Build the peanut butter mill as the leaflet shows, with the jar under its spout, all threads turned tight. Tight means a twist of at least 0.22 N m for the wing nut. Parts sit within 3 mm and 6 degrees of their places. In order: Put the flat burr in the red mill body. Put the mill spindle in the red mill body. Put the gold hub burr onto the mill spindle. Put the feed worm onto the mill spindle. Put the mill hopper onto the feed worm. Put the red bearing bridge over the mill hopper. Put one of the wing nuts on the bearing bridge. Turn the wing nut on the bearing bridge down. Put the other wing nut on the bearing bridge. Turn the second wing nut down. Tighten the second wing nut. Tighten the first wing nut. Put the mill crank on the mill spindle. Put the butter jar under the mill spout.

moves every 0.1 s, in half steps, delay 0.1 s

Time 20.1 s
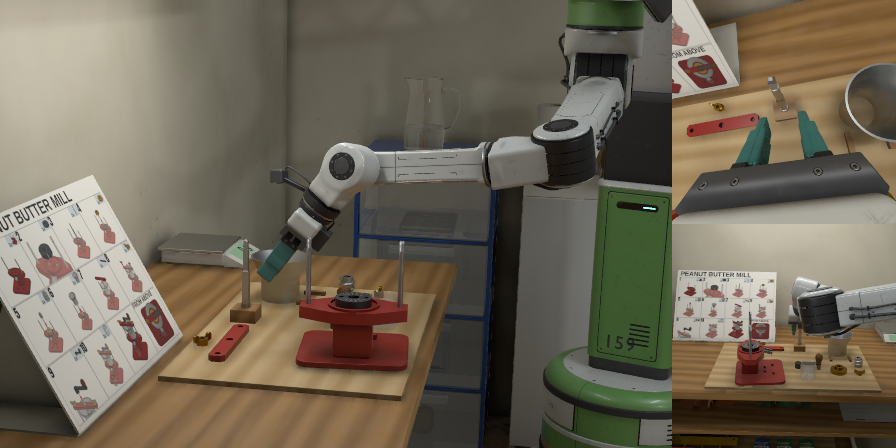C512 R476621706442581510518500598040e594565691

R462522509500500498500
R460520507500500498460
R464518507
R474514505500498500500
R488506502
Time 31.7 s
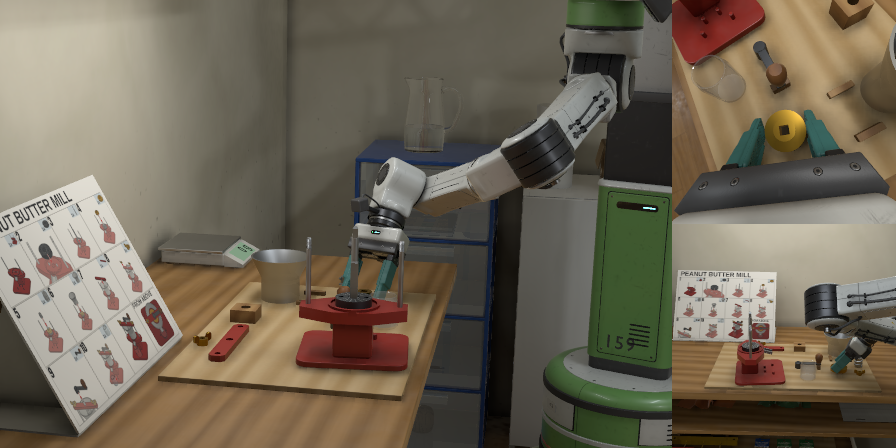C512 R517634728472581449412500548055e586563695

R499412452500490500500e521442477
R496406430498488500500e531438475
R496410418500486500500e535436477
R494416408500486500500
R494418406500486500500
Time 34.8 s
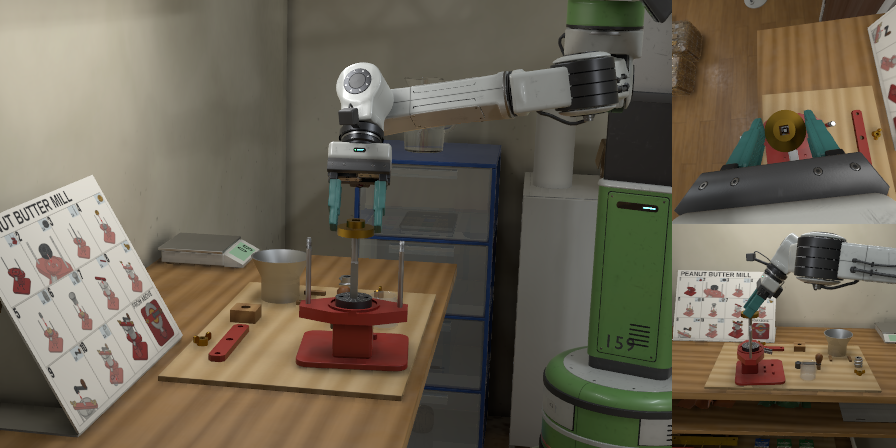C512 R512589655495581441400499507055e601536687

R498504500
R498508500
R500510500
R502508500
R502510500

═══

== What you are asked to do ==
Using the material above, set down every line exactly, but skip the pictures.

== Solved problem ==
Build the peanut butter mill as the leaflet shows, with the jar under its spout, all threads turned tight. Tight means a twist of at least 0.22 N m for the wing nut. Parts sit within 3 mm and 6 degrees of their places. In order: Put the flat burr in the red mill body. Put the mill spindle in the red mill body. Put the gold hub burr onto the mill spindle. Put the feed worm onto the mill spindle. Put the mill hopper onto the feed worm. Put the red bearing bridge over the mill hopper. Put one of the wing nuts on the bearing bridge. Turn the wing nut on the bearing bridge down. Put the other wing nut on the bearing bridge. Turn the second wing nut down. Tighten the second wing nut. Tighten the first wing nut. Put the mill crank on the mill spindle. Put the butter jar under the mill spout.

moves every 0.1 s, in half steps, delay 0.1 s

Time 20.1 s
C512 R476621706442581510518500598040e594565691

R462522509500500498500
R460520507500500498460
R464518507
R474514505500498500500
R488506502
Time 31.7 s
C512 R517634728472581449412500548055e586563695

R499412452500490500500e521442477
R496406430498488500500e531438475
R496410418500486500500e535436477
R494416408500486500500
R494418406500486500500
Time 34.8 s
C512 R512589655495581441400499507055e601536687

R498504500
R498508500
R500510500
R502508500
R502510500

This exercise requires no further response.